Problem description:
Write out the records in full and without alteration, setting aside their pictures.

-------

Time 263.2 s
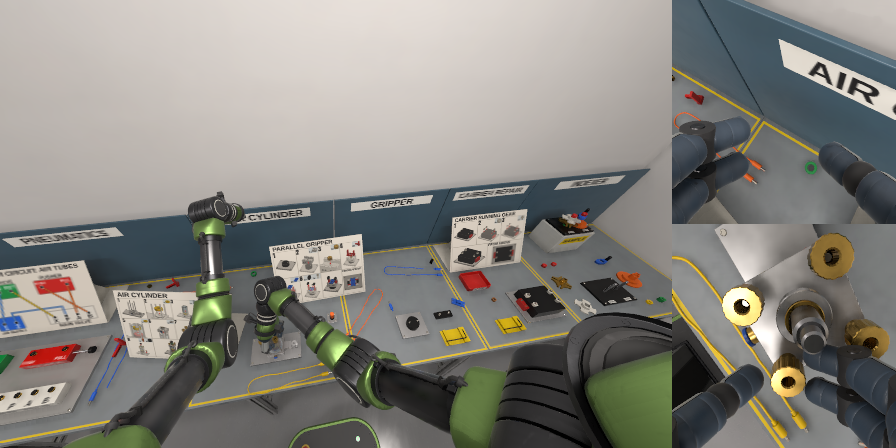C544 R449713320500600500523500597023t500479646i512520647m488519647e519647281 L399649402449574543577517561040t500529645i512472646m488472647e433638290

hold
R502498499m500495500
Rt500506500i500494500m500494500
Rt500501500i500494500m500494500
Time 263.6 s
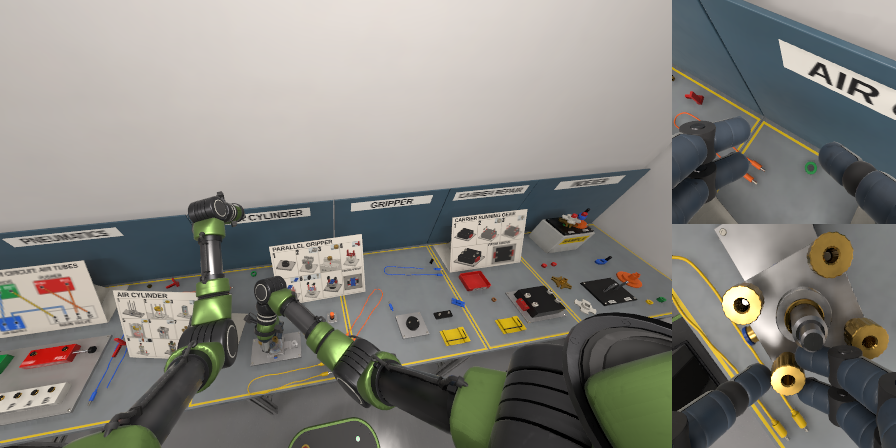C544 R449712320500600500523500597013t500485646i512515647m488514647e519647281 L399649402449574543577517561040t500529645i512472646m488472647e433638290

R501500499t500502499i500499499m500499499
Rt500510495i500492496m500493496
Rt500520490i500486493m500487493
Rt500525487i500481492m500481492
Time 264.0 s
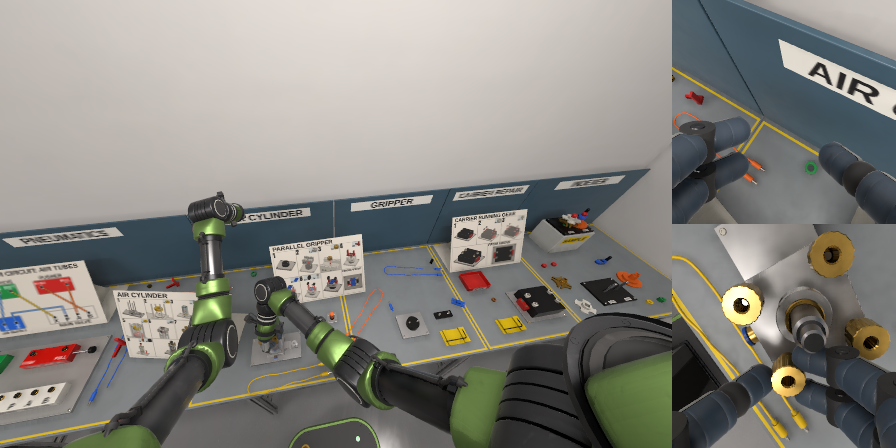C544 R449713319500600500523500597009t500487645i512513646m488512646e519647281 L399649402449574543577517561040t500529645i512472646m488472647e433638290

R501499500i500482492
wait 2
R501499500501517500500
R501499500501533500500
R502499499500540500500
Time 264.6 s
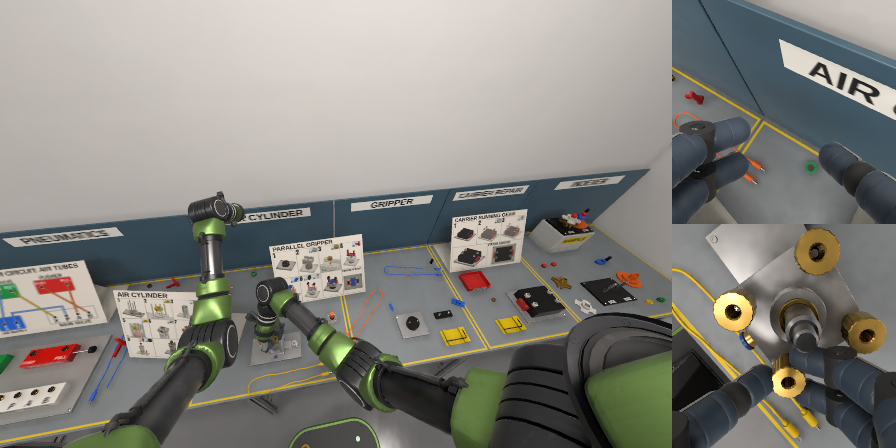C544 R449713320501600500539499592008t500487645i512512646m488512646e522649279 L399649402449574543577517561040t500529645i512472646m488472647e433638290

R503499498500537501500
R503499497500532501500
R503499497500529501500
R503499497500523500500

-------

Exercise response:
Time 263.2 s
C544 R449713320500600500523500597023t500479646i512520647m488519647e519647281 L399649402449574543577517561040t500529645i512472646m488472647e433638290

hold
R502498499m500495500
Rt500506500i500494500m500494500
Rt500501500i500494500m500494500
Time 263.6 s
C544 R449712320500600500523500597013t500485646i512515647m488514647e519647281 L399649402449574543577517561040t500529645i512472646m488472647e433638290

R501500499t500502499i500499499m500499499
Rt500510495i500492496m500493496
Rt500520490i500486493m500487493
Rt500525487i500481492m500481492
Time 264.0 s
C544 R449713319500600500523500597009t500487645i512513646m488512646e519647281 L399649402449574543577517561040t500529645i512472646m488472647e433638290

R501499500i500482492
wait 2
R501499500501517500500
R501499500501533500500
R502499499500540500500
Time 264.6 s
C544 R449713320501600500539499592008t500487645i512512646m488512646e522649279 L399649402449574543577517561040t500529645i512472646m488472647e433638290

R503499498500537501500
R503499497500532501500
R503499497500529501500
R503499497500523500500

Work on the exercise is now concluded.